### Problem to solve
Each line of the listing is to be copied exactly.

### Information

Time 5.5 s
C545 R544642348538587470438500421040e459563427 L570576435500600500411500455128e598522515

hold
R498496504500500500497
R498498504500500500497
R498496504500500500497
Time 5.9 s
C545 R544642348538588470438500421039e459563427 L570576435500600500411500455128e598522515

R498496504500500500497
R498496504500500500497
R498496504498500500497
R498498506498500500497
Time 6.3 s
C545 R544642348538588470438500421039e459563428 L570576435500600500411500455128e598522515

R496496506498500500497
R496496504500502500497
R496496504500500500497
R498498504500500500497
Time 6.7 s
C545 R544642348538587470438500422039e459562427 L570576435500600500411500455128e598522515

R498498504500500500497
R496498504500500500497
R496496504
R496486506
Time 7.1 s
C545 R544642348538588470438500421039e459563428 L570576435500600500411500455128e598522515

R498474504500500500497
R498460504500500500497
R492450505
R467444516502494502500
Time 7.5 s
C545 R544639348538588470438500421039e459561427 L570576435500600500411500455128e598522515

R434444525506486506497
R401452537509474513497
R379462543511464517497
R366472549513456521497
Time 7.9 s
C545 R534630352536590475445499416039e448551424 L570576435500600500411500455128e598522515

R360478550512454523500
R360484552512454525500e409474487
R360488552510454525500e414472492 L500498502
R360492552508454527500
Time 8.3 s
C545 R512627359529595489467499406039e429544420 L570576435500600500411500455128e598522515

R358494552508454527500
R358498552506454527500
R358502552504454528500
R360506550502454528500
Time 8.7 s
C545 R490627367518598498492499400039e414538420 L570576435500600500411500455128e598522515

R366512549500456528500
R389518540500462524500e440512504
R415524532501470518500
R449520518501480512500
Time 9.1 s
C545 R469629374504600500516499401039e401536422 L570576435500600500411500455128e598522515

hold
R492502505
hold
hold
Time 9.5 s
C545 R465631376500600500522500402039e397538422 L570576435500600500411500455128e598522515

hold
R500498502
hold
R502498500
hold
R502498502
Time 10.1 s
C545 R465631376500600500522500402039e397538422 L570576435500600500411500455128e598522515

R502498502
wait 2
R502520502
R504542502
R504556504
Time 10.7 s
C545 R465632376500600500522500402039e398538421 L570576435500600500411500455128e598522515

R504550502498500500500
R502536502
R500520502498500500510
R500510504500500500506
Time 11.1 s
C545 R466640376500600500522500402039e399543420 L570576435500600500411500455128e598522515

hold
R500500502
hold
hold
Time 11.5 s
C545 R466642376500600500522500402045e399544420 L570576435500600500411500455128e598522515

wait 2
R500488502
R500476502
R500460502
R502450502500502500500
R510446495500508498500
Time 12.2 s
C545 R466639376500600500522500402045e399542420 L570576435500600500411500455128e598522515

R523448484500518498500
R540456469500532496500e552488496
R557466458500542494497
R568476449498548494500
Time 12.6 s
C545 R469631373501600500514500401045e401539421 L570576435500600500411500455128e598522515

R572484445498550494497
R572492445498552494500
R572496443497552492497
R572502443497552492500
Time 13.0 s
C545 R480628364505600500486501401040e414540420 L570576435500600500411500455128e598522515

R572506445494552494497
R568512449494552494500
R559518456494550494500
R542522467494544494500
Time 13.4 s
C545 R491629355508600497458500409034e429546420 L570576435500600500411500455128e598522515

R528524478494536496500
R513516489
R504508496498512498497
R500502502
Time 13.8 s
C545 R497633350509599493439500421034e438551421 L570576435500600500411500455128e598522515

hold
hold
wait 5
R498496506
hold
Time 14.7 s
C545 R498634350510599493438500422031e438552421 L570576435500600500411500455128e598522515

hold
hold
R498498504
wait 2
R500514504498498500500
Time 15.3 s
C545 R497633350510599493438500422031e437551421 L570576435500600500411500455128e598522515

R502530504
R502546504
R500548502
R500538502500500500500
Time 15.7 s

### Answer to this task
Time 5.5 s
C545 R544642348538587470438500421040e459563427 L570576435500600500411500455128e598522515

hold
R498496504500500500497
R498498504500500500497
R498496504500500500497
Time 5.9 s
C545 R544642348538588470438500421039e459563427 L570576435500600500411500455128e598522515

R498496504500500500497
R498496504500500500497
R498496504498500500497
R498498506498500500497
Time 6.3 s
C545 R544642348538588470438500421039e459563428 L570576435500600500411500455128e598522515

R496496506498500500497
R496496504500502500497
R496496504500500500497
R498498504500500500497
Time 6.7 s
C545 R544642348538587470438500422039e459562427 L570576435500600500411500455128e598522515

R498498504500500500497
R496498504500500500497
R496496504
R496486506
Time 7.1 s
C545 R544642348538588470438500421039e459563428 L570576435500600500411500455128e598522515

R498474504500500500497
R498460504500500500497
R492450505
R467444516502494502500
Time 7.5 s
C545 R544639348538588470438500421039e459561427 L570576435500600500411500455128e598522515

R434444525506486506497
R401452537509474513497
R379462543511464517497
R366472549513456521497
Time 7.9 s
C545 R534630352536590475445499416039e448551424 L570576435500600500411500455128e598522515

R360478550512454523500
R360484552512454525500e409474487
R360488552510454525500e414472492 L500498502
R360492552508454527500
Time 8.3 s
C545 R512627359529595489467499406039e429544420 L570576435500600500411500455128e598522515

R358494552508454527500
R358498552506454527500
R358502552504454528500
R360506550502454528500
Time 8.7 s
C545 R490627367518598498492499400039e414538420 L570576435500600500411500455128e598522515

R366512549500456528500
R389518540500462524500e440512504
R415524532501470518500
R449520518501480512500
Time 9.1 s
C545 R469629374504600500516499401039e401536422 L570576435500600500411500455128e598522515

hold
R492502505
hold
hold
Time 9.5 s
C545 R465631376500600500522500402039e397538422 L570576435500600500411500455128e598522515

hold
R500498502
hold
R502498500
hold
R502498502
Time 10.1 s
C545 R465631376500600500522500402039e397538422 L570576435500600500411500455128e598522515

R502498502
wait 2
R502520502
R504542502
R504556504
Time 10.7 s
C545 R465632376500600500522500402039e398538421 L570576435500600500411500455128e598522515

R504550502498500500500
R502536502
R500520502498500500510
R500510504500500500506
Time 11.1 s
C545 R466640376500600500522500402039e399543420 L570576435500600500411500455128e598522515

hold
R500500502
hold
hold
Time 11.5 s
C545 R466642376500600500522500402045e399544420 L570576435500600500411500455128e598522515

wait 2
R500488502
R500476502
R500460502
R502450502500502500500
R510446495500508498500
Time 12.2 s
C545 R466639376500600500522500402045e399542420 L570576435500600500411500455128e598522515

R523448484500518498500
R540456469500532496500e552488496
R557466458500542494497
R568476449498548494500
Time 12.6 s
C545 R469631373501600500514500401045e401539421 L570576435500600500411500455128e598522515

R572484445498550494497
R572492445498552494500
R572496443497552492497
R572502443497552492500
Time 13.0 s
C545 R480628364505600500486501401040e414540420 L570576435500600500411500455128e598522515

R572506445494552494497
R568512449494552494500
R559518456494550494500
R542522467494544494500
Time 13.4 s
C545 R491629355508600497458500409034e429546420 L570576435500600500411500455128e598522515

R528524478494536496500
R513516489
R504508496498512498497
R500502502
Time 13.8 s
C545 R497633350509599493439500421034e438551421 L570576435500600500411500455128e598522515

hold
hold
wait 5
R498496506
hold
Time 14.7 s
C545 R498634350510599493438500422031e438552421 L570576435500600500411500455128e598522515

hold
hold
R498498504
wait 2
R500514504498498500500
Time 15.3 s
C545 R497633350510599493438500422031e437551421 L570576435500600500411500455128e598522515

R502530504
R502546504
R500548502
R500538502500500500500
Time 15.7 s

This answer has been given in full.